I remember

Do you?

I won’t forget. Ever.

Will you?

Sadly though, you are no safer traveling today than you were 9/10/01. Lots of money has been spent, and lots of Security Theater, but no safer. The muslim Extremist are, in fact, greatly emboldened.

Be safe.

Remember.

3 thoughts on “I remember

  1. I live in the NYC metro area. As a young boy, perhaps 10 or so, my dad took me in to see the giant holes they'd dug in the ground for the foundations for the tow main towers. He told me about how they planned to build the two tallest buildings in the world, bigger even than the Empire State Building. He mentioned that there was disagreement about whether it could be done let alone be useful.

    It was such a spectacular sight that I remember this little father-son moment.

    A few years later, when I was 13 or 14, a buddy and I rode the train into NYC on a Saturday for the purpose seeing how far up the skeleton of a tower we could get. IIRC the entire skeletons were in place by then. We made it about 14 floors or so before some worker spotted us and chased us away.

    As I matured I would often spot them on a clear day while commuting to work and, while not common, would have business in one or the other tower several times a year. The company I worked for on 9/11 at that time had an office in the North tower and I knew many people there. All escaped safely.

    On the morning of 9/11 itself I was engaged in an annual meeting with one of our largest customers as were several other of my coworkers. We arrived on the customer site to find the TVs in their meeting center showing the first tower burning. Then we watched the second plane hit. Within a couple hours we could step outside and see the huge smoke trail working its way south along the shoreline.

    Throughout the day hundreds, probably thousands, of people lined up at the hospitals and blood banks to donate blood. All trauma and emergency facilities were on standby, but the expected thousands of injured never materialized. People either escaped or died.

    Numerous people with us that morning, including me, had coworkers, spouses, other relatives, and friends working in the towers. It is hard for those who do not live in the immediate NYC metro area to fathom what an ordinary part of ordinary life those towers actually were. Tens of thousands of people a day passed through them. 50,000 a day went to work in them and probably 2 or 3 times that many passed through the train station and the shops and restaurants.
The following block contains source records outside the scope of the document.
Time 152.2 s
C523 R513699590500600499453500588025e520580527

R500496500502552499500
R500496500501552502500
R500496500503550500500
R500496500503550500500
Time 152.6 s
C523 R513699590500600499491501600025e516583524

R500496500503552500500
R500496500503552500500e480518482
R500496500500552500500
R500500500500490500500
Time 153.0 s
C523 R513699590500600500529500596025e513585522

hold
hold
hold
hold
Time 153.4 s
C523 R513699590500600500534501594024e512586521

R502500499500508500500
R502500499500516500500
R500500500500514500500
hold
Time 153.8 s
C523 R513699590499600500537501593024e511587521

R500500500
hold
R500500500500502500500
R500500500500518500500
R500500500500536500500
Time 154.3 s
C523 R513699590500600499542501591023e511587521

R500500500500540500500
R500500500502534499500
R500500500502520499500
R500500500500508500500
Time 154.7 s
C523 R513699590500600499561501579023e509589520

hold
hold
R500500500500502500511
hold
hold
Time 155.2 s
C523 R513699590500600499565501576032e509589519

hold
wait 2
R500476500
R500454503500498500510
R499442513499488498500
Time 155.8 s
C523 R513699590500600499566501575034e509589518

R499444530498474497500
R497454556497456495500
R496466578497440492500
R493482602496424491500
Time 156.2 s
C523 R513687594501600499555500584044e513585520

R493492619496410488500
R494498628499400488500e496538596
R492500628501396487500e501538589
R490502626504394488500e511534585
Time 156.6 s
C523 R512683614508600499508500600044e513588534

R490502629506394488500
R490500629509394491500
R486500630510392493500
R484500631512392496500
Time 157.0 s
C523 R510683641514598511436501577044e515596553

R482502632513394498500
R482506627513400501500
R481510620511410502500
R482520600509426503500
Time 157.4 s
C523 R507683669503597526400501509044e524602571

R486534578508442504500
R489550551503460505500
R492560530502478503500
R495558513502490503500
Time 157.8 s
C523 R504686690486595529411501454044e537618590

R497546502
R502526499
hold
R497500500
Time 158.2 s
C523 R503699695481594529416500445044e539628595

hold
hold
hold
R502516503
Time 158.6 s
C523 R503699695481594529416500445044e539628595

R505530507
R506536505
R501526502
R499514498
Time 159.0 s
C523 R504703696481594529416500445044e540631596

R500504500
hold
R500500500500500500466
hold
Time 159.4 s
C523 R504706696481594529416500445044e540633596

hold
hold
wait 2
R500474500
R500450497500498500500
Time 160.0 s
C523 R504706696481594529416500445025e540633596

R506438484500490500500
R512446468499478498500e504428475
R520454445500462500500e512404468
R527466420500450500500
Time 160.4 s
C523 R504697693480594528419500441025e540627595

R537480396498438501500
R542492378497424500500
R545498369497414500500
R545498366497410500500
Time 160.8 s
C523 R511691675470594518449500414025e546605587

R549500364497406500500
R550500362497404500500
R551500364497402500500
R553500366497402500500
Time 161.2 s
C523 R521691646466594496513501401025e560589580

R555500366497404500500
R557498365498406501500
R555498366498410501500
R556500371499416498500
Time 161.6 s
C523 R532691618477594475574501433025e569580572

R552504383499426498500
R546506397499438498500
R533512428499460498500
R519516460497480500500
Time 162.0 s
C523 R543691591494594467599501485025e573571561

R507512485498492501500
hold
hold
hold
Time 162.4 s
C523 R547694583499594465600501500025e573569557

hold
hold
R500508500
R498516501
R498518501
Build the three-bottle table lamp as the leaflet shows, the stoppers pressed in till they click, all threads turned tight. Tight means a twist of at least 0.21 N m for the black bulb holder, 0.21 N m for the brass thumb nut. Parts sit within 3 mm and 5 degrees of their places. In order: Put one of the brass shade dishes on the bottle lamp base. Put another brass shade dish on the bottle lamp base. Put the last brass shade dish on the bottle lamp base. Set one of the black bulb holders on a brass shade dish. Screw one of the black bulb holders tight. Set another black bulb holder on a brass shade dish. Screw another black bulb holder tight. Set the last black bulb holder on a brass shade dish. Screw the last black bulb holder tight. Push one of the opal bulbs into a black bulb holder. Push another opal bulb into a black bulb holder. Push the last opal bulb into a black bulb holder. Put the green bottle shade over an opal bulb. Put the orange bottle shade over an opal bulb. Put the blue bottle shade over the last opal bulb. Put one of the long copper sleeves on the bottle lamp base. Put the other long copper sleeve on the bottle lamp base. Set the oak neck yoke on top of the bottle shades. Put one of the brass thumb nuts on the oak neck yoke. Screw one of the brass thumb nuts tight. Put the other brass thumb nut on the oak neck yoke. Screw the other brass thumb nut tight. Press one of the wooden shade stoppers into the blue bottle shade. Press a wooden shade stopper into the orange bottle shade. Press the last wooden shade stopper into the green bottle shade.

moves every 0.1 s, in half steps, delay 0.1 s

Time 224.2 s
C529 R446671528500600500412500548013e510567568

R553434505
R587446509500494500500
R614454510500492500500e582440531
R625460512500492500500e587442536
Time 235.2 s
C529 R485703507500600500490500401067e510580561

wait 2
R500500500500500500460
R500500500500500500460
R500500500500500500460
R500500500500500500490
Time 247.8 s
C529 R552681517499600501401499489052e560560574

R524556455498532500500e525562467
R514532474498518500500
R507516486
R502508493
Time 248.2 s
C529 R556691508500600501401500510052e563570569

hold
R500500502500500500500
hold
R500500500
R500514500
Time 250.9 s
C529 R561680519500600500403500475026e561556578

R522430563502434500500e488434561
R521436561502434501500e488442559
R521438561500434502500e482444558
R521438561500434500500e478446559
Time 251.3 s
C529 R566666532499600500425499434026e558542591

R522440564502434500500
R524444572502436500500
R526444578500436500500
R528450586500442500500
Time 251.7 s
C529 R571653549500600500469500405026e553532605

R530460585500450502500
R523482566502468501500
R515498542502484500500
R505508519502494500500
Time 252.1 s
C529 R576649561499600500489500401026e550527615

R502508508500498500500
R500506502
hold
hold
    We had coworkers on both planes that went into the towers and numerous ones who were landed in unexpected places around the country. Coworkers at our meeting wound up renting cars and caravanning back to where they'd flown in from.
    A couple days later I ran into a coworker and friend who was in the office in the North Tower at the time. He was walking as if he'd been hit by a train. "What the heck is the matter with you?" I asked him. He replied that he'd never run so hard in his life and pulled every muscle he had doing so. "And the firefighters and medical people were running just as hard, but into it!" Next thing I knew he was teared up.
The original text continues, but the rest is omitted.